Member of the Legislative Assembly of Quebec for Beauce
- In office 1878–1881
- Preceded by: François-Xavier Dulac
- Succeeded by: Jean Blanchet
- In office 1892–1897
- Preceded by: Jean Blanchet
- Succeeded by: Henri Sévérin Béland

Personal details
- Born: December 21, 1839 Saint-Joseph-de-Beauce, Lower Canada
- Died: February 27, 1917 (aged 77) Saint-Joseph-de-Beauce, Quebec

= Joseph Poirier =

Canadian politician

Joseph Poirier (December 21, 1839 - February 27, 1917) was a farmer and politician in Quebec. He represented Beauce in the Legislative Assembly of Quebec from 1878 to 1881 as a Liberal and from 1892 to 1897 as a Conservative member.

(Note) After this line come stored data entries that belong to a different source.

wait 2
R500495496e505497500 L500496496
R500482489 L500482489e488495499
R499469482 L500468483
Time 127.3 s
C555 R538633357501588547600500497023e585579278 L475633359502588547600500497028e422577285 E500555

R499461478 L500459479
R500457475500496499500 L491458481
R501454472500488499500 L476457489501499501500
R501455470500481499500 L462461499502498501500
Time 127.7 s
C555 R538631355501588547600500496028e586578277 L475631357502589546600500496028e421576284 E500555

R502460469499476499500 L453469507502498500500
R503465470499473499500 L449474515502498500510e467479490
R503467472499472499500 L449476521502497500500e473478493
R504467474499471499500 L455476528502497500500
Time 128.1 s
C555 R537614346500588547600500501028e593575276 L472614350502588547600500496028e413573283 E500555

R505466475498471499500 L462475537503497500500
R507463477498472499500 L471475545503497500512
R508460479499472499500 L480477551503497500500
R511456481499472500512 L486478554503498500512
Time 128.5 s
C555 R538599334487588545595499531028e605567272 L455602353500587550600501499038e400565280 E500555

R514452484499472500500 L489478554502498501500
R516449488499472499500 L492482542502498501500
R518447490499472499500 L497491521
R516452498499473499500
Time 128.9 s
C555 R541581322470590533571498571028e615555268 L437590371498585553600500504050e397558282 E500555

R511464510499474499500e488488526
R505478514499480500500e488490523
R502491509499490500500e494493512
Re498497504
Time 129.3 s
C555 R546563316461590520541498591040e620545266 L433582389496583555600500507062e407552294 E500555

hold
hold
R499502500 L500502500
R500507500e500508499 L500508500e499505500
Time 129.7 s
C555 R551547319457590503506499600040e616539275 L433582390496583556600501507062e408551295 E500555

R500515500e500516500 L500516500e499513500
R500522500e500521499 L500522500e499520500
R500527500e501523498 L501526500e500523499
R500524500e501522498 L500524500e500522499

He was born in Saint-Joseph-de-Beauce, Quebec, the son of Vital Poirier and Marie-des-Anges Thibodeau. Poirier studied at the college in Nicolet. In 1863, he married Marie-Agnès Poulin. In 1879, he married Lucie Dupuis after his first wife's death. Poirier ran unsuccessfully for a seat in the House of Commons in 1884 and 1887. He also served as secretary-treasurer for Saint-Joseph municipality. In 1897, he resigned his seat to accept the position of sheriff for Beauce district. Poirier died at Saint-Joseph-de-Beauce at the age of 77.